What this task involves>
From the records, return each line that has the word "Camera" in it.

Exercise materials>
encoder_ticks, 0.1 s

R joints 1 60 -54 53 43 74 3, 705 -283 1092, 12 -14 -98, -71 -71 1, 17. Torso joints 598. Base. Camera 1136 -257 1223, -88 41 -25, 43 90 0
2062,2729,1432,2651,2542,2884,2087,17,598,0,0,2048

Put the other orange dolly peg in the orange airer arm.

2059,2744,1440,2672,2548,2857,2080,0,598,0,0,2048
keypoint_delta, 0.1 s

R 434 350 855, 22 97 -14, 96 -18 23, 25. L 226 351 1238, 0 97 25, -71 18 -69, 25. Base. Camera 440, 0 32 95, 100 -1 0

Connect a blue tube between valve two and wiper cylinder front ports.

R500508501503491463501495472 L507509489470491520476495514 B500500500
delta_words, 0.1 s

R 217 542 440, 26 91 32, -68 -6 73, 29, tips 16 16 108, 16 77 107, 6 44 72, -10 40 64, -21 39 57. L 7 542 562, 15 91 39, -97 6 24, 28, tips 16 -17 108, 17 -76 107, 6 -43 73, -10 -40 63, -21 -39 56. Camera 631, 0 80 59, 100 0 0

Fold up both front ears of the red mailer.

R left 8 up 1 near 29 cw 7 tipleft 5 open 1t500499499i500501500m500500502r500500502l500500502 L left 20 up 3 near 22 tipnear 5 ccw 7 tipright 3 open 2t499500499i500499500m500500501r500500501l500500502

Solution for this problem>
R joints 1 60 -54 53 43 74 3, 705 -283 1092, 12 -14 -98, -71 -71 1, 17. Torso joints 598. Base. Camera 1136 -257 1223, -88 41 -25, 43 90 0
R 434 350 855, 22 97 -14, 96 -18 23, 25. L 226 351 1238, 0 97 25, -71 18 -69, 25. Base. Camera 440, 0 32 95, 100 -1 0
R 217 542 440, 26 91 32, -68 -6 73, 29, tips 16 16 108, 16 77 107, 6 44 72, -10 40 64, -21 39 57. L 7 542 562, 15 91 39, -97 6 24, 28, tips 16 -17 108, 17 -76 107, 6 -43 73, -10 -40 63, -21 -39 56. Camera 631, 0 80 59, 100 0 0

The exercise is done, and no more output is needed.